Ex's GF is also a toy party consultant so I have images of wild times. LOL.


Of course it is easy to outlast the kids when they are littler but once they get to older-teen......they win! I am too old.

IDK - I never-ever heard my parents having $ex...guess I thought I could live my life giving the same gift to my kiddos. I must be old-fashioned that way!

[This message edited by EvenKeel at 11:45 AM, February 3rd (Monday)]

Crescita posted 2/3/2014 11:58 AM

Of course it is easy to outlast the kids when they are littler but once they get to older-teen......they win! I am too old.

You don't have to wait until everyone is sound asleep, just until it is a reasonable time to excuse yourself to get ready for bed.

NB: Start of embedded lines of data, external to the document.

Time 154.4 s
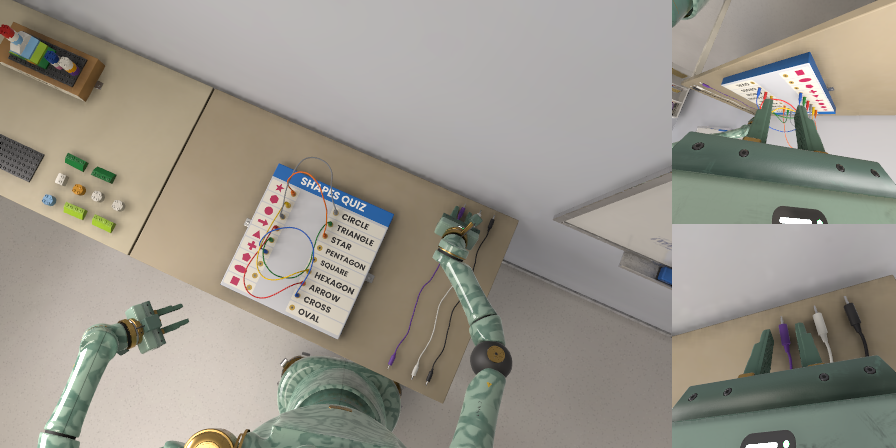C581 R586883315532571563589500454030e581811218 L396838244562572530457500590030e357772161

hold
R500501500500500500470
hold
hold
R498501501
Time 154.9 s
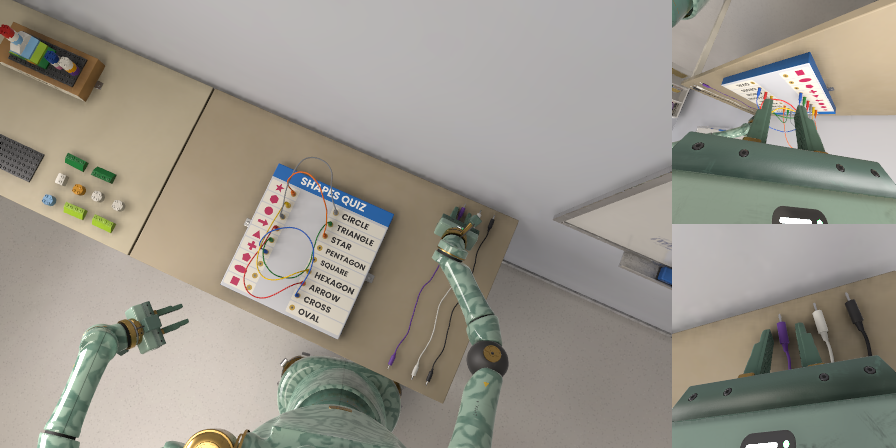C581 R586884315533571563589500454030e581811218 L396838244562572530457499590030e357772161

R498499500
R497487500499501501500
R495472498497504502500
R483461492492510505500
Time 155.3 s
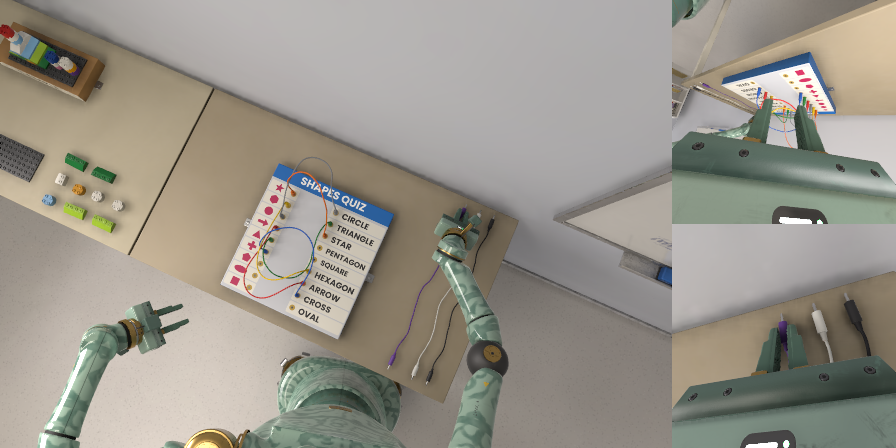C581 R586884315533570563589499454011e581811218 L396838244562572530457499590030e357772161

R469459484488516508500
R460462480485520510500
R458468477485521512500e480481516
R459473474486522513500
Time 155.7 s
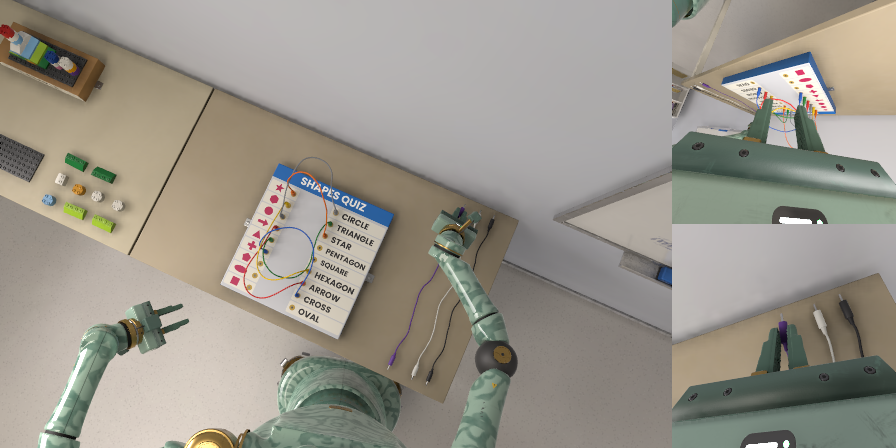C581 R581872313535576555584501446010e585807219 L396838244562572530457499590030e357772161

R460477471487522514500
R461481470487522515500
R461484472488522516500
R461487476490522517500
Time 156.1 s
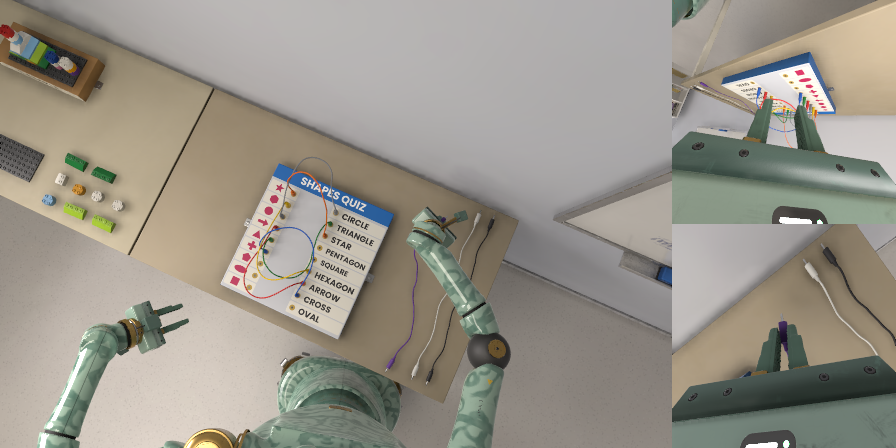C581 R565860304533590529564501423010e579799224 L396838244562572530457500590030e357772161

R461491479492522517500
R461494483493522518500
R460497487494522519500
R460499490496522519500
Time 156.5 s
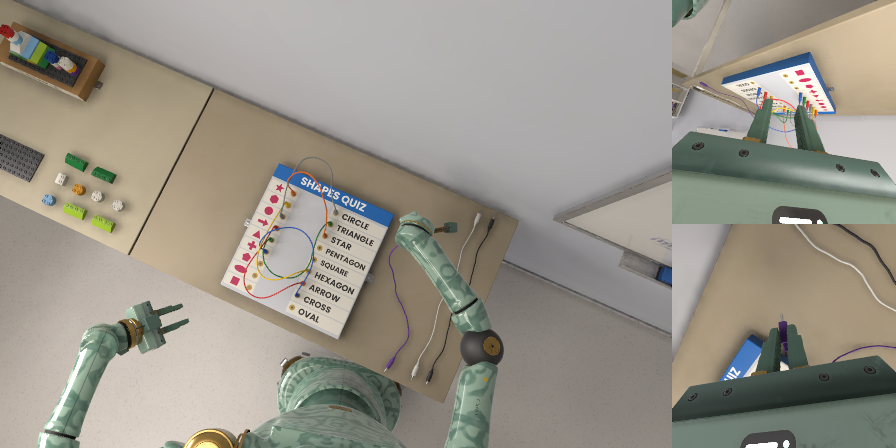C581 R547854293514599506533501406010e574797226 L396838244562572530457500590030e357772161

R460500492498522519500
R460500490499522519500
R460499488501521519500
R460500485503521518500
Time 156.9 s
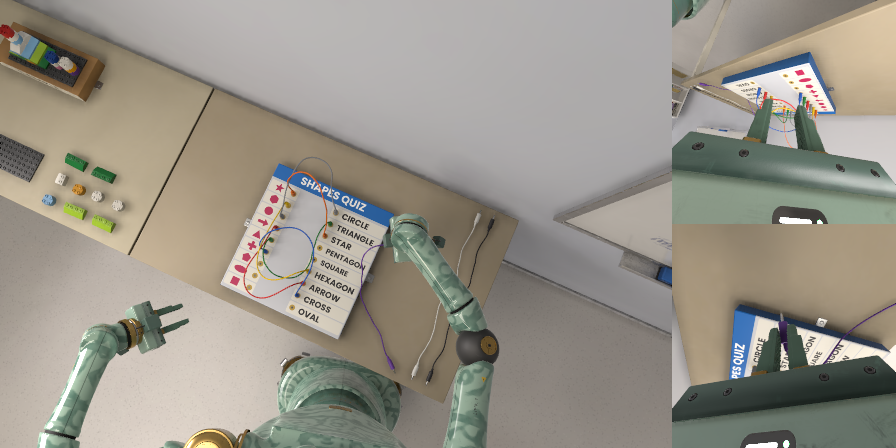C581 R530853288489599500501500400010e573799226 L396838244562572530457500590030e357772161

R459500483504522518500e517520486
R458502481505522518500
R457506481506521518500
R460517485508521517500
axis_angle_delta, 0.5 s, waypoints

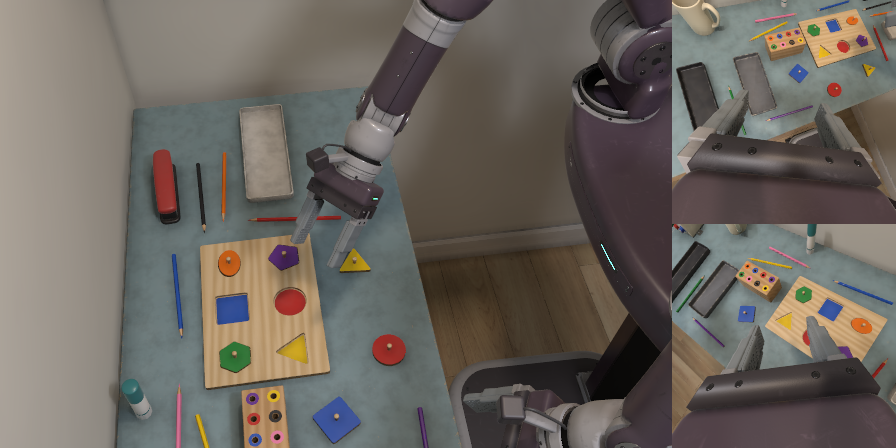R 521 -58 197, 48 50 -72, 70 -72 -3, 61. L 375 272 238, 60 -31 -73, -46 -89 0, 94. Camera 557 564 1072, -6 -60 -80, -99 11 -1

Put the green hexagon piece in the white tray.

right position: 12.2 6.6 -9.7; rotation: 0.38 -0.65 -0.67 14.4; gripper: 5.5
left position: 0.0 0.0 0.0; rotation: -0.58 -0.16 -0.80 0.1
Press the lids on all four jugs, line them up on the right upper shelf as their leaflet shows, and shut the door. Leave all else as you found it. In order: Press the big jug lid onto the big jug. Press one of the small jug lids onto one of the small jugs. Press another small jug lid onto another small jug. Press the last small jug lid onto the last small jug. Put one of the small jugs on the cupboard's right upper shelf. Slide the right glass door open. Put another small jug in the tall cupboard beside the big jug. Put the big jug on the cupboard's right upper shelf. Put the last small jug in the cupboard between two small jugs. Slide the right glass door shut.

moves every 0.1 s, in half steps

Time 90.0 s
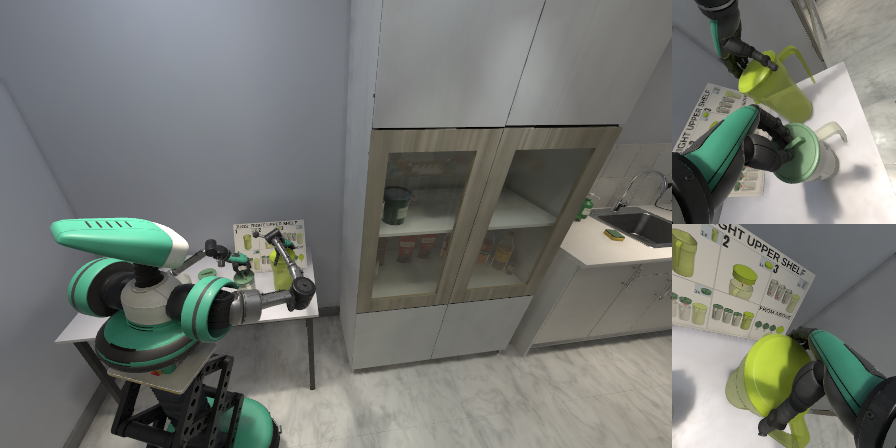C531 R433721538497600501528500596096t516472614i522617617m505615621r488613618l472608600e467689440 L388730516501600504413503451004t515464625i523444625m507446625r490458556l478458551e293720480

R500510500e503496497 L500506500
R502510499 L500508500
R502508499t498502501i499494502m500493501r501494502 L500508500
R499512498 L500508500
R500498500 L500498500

I.will.survive posted 2/3/2014 19:03 PM

Oh my, add me to the prude list because there is NO way I am discussing my sex life with my child/his children.

Granted, ours are too young to know what that is yet. So for us, we lock the door after they are in bed and before they get up in the morning.

Sometimes they rise too early, but they can entertain themselves before breakfast downstairs and we can sneak in a quickie before making our appearance.

But absolutely no way could I relax if I thought any one could hear us or see us or figure out what was going on. I think I'm comfortable enough because they are still young and innocent.